Hollow particle synthesis is an active research field due to its many industrial, biological and chemical applications. Typical synthesis methods include emulsion-based techniques and template-assisted approaches using colloidal particles or vesicles as the core template. In this paper we discuss a new fabrication scheme for a facile hollow particle synthesis that also allows for the capture and retention of introduced material or molecules inside the hollow colloids.
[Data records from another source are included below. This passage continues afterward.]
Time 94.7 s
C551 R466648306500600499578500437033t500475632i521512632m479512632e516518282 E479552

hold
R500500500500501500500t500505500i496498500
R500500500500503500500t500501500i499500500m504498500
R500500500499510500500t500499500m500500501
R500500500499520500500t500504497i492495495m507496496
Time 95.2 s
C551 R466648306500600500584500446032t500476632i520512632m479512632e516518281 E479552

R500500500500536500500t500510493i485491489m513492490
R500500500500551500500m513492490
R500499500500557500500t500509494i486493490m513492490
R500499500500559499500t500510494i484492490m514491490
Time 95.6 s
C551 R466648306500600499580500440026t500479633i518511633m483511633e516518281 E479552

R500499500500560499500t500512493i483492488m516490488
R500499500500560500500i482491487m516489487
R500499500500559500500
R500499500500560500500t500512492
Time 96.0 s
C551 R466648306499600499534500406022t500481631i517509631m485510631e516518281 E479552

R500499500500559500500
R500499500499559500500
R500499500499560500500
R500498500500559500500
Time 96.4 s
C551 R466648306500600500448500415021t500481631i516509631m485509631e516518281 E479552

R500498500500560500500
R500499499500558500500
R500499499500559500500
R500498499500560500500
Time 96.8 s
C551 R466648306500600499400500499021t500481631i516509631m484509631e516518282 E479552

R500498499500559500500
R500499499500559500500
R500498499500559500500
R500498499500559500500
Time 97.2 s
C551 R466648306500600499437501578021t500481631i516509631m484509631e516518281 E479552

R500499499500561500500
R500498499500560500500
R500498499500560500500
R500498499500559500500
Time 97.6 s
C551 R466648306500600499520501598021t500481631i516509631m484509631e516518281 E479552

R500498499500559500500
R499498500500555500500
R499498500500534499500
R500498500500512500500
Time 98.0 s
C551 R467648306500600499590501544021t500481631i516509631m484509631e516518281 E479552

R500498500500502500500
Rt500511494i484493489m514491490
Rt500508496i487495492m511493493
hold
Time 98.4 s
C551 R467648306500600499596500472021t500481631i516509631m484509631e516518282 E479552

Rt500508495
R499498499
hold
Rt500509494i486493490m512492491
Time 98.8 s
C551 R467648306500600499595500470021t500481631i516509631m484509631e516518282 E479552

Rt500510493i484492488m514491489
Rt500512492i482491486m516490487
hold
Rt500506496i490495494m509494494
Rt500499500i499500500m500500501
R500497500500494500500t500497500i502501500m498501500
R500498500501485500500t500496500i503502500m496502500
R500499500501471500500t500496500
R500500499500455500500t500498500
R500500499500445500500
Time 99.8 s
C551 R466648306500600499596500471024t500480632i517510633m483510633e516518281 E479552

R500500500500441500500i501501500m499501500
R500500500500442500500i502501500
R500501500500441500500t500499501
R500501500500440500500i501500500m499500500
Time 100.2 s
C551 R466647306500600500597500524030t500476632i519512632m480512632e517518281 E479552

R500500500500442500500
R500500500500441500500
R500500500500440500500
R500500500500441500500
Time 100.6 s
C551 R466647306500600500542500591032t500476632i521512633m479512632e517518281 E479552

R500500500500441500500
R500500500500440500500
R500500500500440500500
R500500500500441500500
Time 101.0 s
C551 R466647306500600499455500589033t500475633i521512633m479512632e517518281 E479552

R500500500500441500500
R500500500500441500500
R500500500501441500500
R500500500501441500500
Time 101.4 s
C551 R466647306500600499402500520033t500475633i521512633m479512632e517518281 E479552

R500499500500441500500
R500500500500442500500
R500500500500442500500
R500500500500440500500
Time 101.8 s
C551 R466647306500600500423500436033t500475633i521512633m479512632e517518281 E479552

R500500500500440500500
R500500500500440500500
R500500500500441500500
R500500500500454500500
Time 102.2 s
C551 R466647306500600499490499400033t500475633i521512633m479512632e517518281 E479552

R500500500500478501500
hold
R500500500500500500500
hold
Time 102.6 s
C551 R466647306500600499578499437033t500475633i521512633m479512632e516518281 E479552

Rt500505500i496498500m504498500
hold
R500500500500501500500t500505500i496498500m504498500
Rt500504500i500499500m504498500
In this study we report results on the formation of hollow silica particles that have entrapped fluorescent quantum dots. We have used both and oil-in-water as well as a water-in-oil suspension approach. In the latter system the oil phase consists of a poly-dimethyl-siloxane (PDMS) that also contains a metal-organic silica precursor, tetraethyl-ortho-silicate (TEOS) the corresponding water phase consists of a surfactant, cetyltrimethylammoniun bromide (CTAB); while in the former a dimethyldiethoxysilane (DMDES) polymerized PDMS oligomer is ionized at the interface. The charge at the interface in both cases provides the reaction and growth region for the silica shell. The precursor must hydrolyze before it can form silica compounds and that can only happen readily at the o/w or w/o interface. The charged molecules provide an additional driving force for localizing the reaction at the interface. Control of pH is essential to minimize the gelation time of the hydrolyzed TEOS and thus creating a stable, hardened shell. The rate at which the shell grows is dependent on the pH of the system. This also affects the thickness and morphology of the shell.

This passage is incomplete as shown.